The Fed and the Bank of England responded to the coronavirus fall-out with emergency rate cuts of 50 basis points. Now, all eyes are on the ECB.
‘Hopefully, these drastic interest rate cuts will prove to be an overreaction by policymakers. Unlike during the financial crisis, cheap money cannot solve this problem,’ says Jim Leaviss, CIO of M&G’s Public Fixed Income Team. Anyway, it’s unlikely the ECB will mimic their fellow central bankers’ policy response, because it’s policy rate is already deeply negative at -0.5%.
M&G expects the ECB will take a different course, by stepping up its quantitative easing programme. ‘Currently, net asset purchases amount to 20 billion euros per month. But this amount could easily be increased to EUR 80 billion, as was the case from April 2016 to March 2017, including a significant proportion of corporate bonds’, says Wolfgang Bauer, a fixed income fund manager at the UK asset manager.
Corporate bond investors would undoubtedly welcome such a move. But investors should still beware, warns Bauer. ‘If the corporate bond market calms as a result of the ECB’s intervention, a wave of new corporate issuance put on hold during the recent sell-out could hit the primary market, and the sheer volume of the new bond offering could prevent a narrowing of credit spreads.’
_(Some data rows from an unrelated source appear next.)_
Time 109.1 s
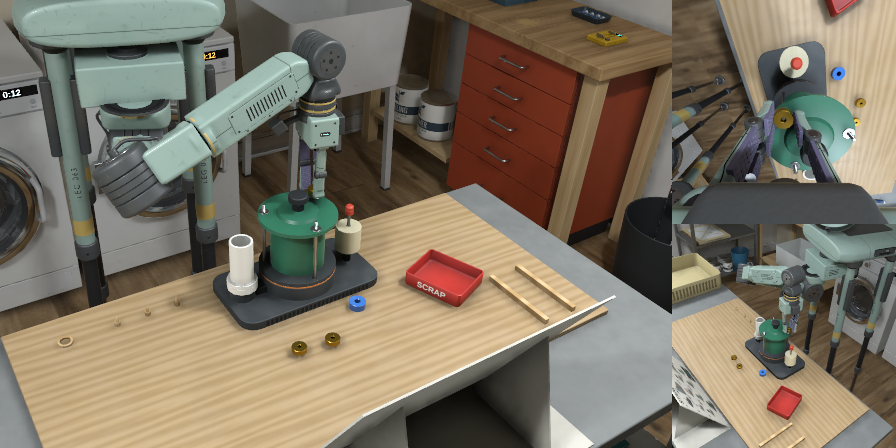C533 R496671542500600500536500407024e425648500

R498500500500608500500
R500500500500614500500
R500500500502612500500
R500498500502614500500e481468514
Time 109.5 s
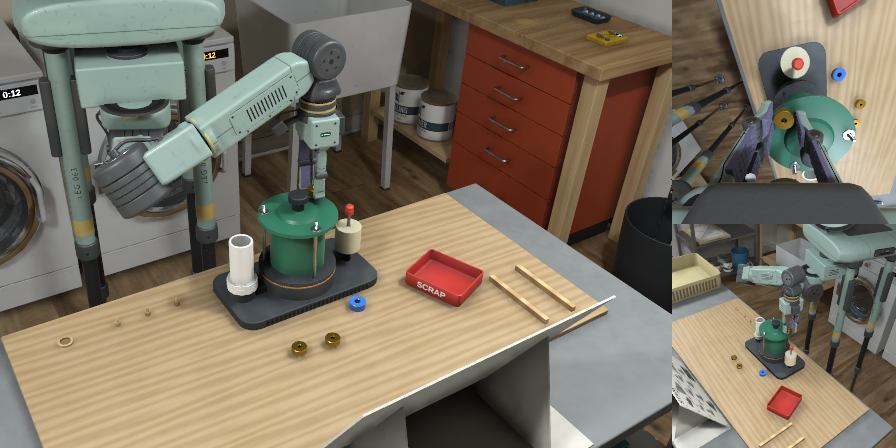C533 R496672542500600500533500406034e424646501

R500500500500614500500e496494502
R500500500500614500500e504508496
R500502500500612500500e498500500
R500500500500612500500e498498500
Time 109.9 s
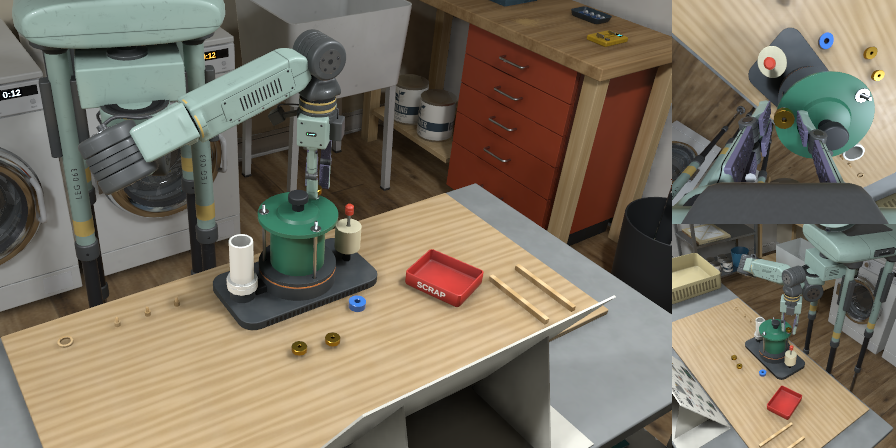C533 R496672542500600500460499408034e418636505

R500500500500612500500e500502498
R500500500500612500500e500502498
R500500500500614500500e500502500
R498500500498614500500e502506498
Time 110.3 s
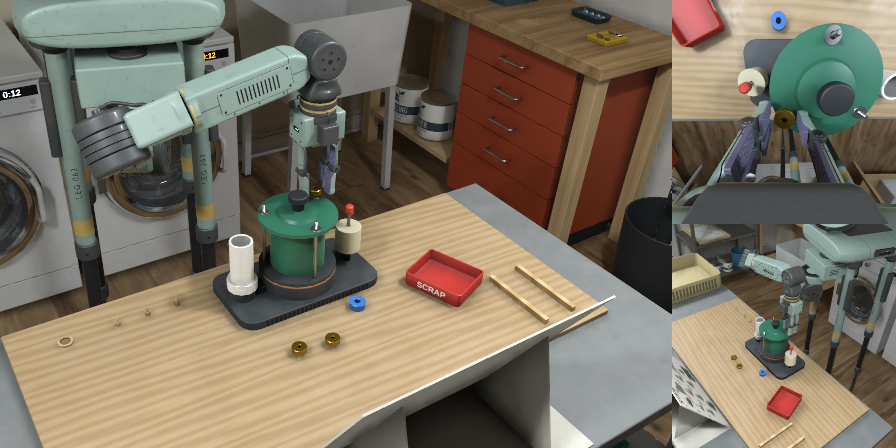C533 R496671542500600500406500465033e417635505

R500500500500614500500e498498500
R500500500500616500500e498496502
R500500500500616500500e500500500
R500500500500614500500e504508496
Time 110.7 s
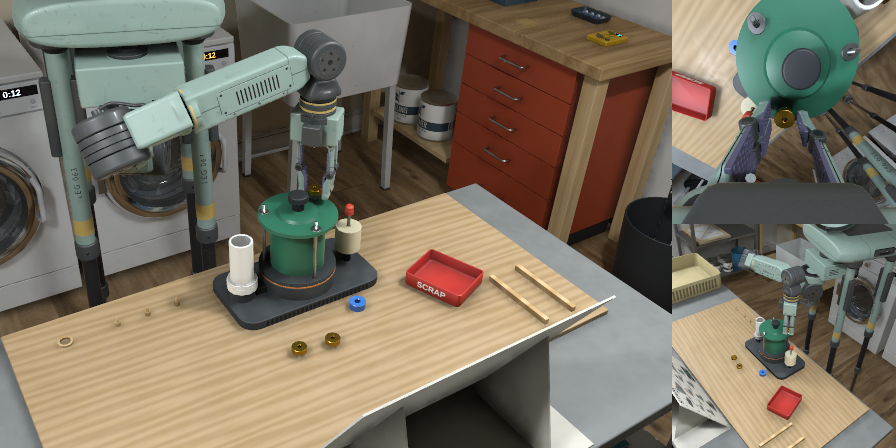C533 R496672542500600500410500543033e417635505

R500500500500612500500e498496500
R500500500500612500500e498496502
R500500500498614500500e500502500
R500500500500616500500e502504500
Government bond overweight
Besides, corporate bonds are of course not immune to the turbulence in equity markets and fears about the economy. ‘I have had little exposure to corporate bonds for months because I believe the asset class is expensive, although fundamentally strong because defaults are extremely rare at the moment. When the market sold off last week, I bought some corporate bonds, but I am still extremely underweight,’ says Leaviss.
‘As the impact of the virus lead to increased volatility, the associated uncertainty will increase the demand for safe-haven assets,’ he believes. Leaviss therefore maintains a strong overweight to long- duration government bonds. ‘I currently have my longest maturity since the Great Financial Crisis because I aggressively added government bonds in January as valuations had become more attractive and economic growth had begun to stagnate.’
Is there any good light at the end of the tunnel? If we look far enough to the east, we can see dawn, Leaviss believes. ‘Chinese economic figures are sometimes viewed with suspicion, but we do have some access to some real-time measurements of activity there, such as data on pollution and traffic congestion. These suggest that the reported levelling off of virus cases there could be real, and that the economic slowdown could be shorter if the rest of the world can quickly isolate suspected virus cases. Hopefully that’s what’s going to happen.’